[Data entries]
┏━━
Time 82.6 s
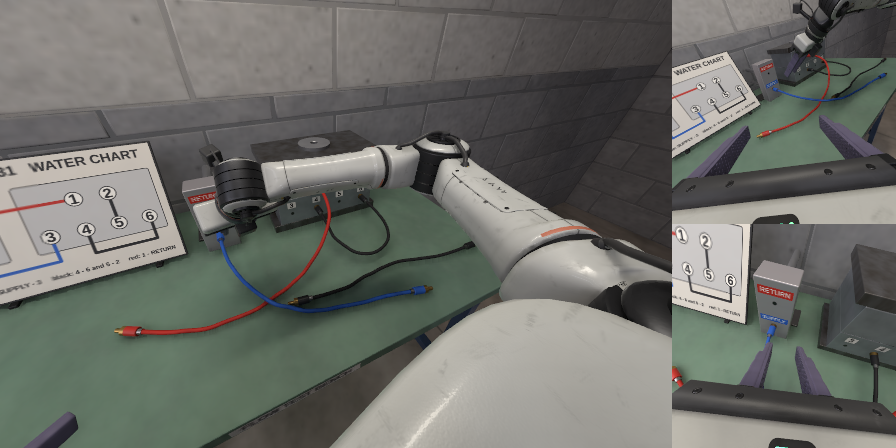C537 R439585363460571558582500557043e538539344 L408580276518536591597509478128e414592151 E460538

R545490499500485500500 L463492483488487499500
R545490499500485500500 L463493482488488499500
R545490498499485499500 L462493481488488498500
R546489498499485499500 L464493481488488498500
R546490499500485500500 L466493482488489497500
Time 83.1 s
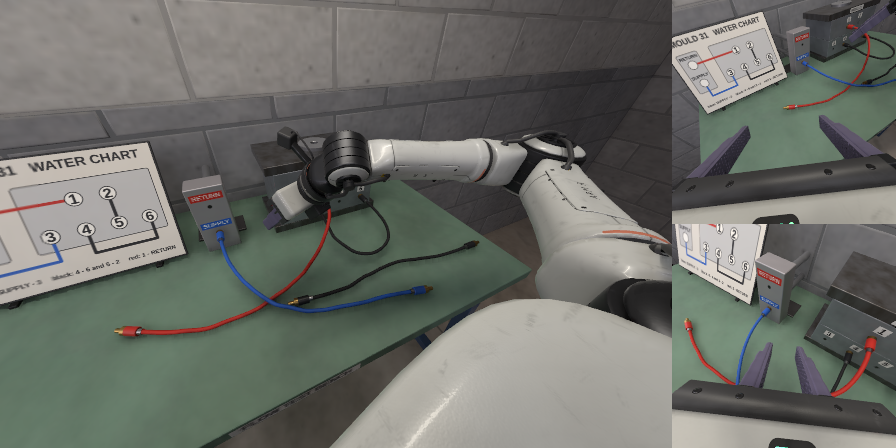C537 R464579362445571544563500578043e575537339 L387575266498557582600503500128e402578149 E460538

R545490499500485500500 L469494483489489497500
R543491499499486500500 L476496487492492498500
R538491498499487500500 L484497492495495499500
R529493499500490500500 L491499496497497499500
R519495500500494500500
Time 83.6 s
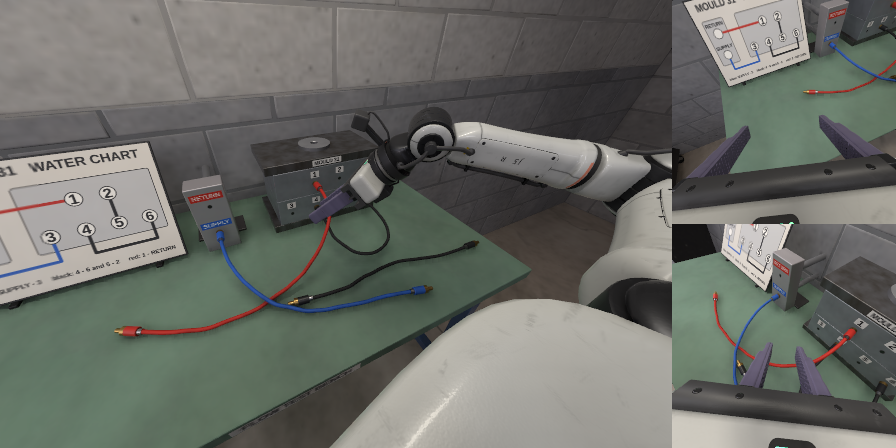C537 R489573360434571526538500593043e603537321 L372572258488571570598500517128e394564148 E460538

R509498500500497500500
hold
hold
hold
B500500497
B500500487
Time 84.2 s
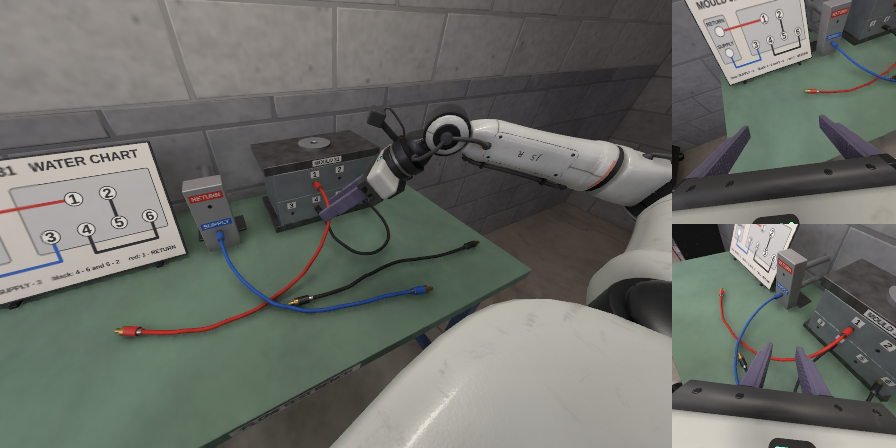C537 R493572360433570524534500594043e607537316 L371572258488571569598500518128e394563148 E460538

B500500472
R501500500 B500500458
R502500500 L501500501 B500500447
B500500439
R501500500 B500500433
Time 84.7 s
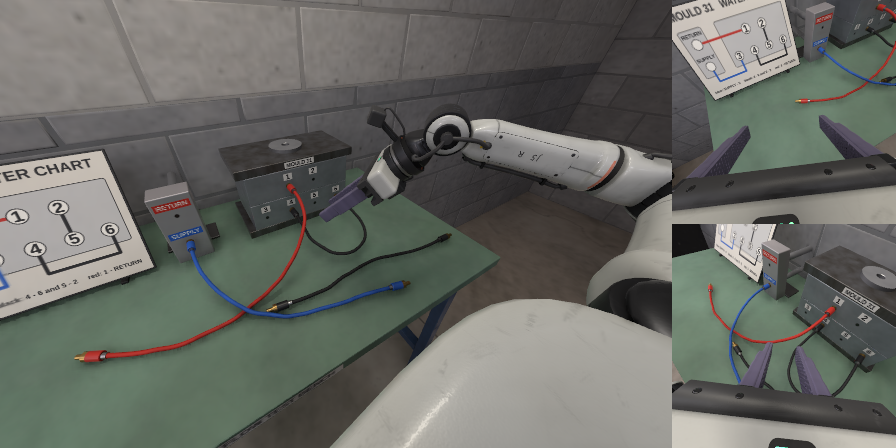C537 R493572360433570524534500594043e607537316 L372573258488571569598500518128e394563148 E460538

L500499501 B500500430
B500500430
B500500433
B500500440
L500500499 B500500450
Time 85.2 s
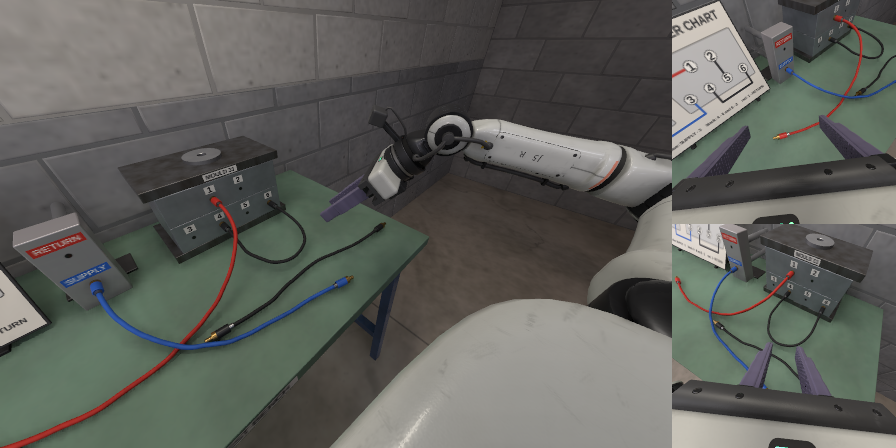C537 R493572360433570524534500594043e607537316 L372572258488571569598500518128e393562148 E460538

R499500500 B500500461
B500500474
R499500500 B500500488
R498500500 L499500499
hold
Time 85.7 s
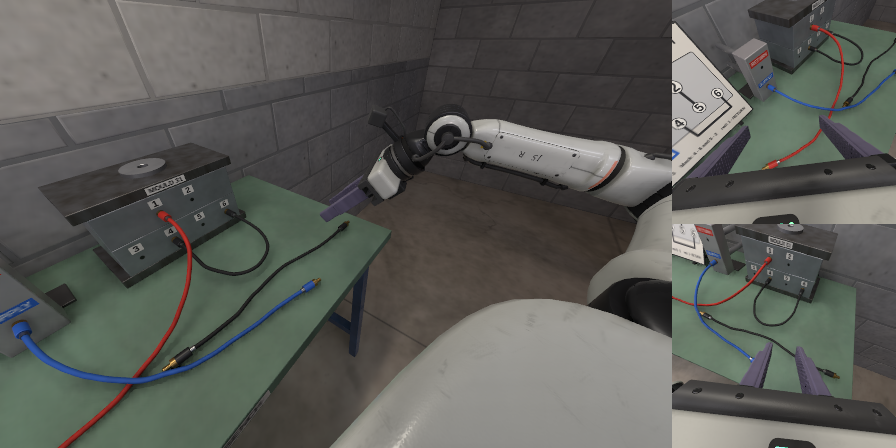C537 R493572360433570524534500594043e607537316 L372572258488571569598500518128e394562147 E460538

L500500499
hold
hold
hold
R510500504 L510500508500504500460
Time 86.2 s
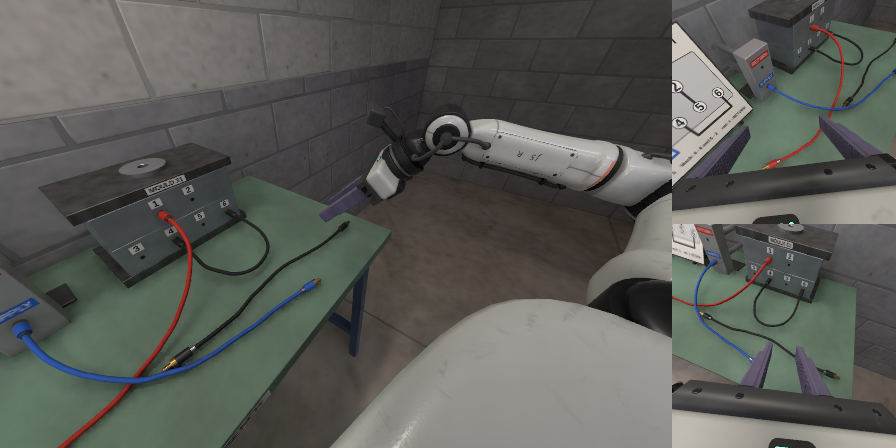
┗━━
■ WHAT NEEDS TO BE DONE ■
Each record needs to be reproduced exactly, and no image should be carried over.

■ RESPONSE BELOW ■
Time 82.6 s
C537 R439585363460571558582500557043e538539344 L408580276518536591597509478128e414592151 E460538

R545490499500485500500 L463492483488487499500
R545490499500485500500 L463493482488488499500
R545490498499485499500 L462493481488488498500
R546489498499485499500 L464493481488488498500
R546490499500485500500 L466493482488489497500
Time 83.1 s
C537 R464579362445571544563500578043e575537339 L387575266498557582600503500128e402578149 E460538

R545490499500485500500 L469494483489489497500
R543491499499486500500 L476496487492492498500
R538491498499487500500 L484497492495495499500
R529493499500490500500 L491499496497497499500
R519495500500494500500
Time 83.6 s
C537 R489573360434571526538500593043e603537321 L372572258488571570598500517128e394564148 E460538

R509498500500497500500
hold
hold
hold
B500500497
B500500487
Time 84.2 s
C537 R493572360433570524534500594043e607537316 L371572258488571569598500518128e394563148 E460538

B500500472
R501500500 B500500458
R502500500 L501500501 B500500447
B500500439
R501500500 B500500433
Time 84.7 s
C537 R493572360433570524534500594043e607537316 L372573258488571569598500518128e394563148 E460538

L500499501 B500500430
B500500430
B500500433
B500500440
L500500499 B500500450
Time 85.2 s
C537 R493572360433570524534500594043e607537316 L372572258488571569598500518128e393562148 E460538

R499500500 B500500461
B500500474
R499500500 B500500488
R498500500 L499500499
hold
Time 85.7 s
C537 R493572360433570524534500594043e607537316 L372572258488571569598500518128e394562147 E460538

L500500499
hold
hold
hold
R510500504 L510500508500504500460
Time 86.2 s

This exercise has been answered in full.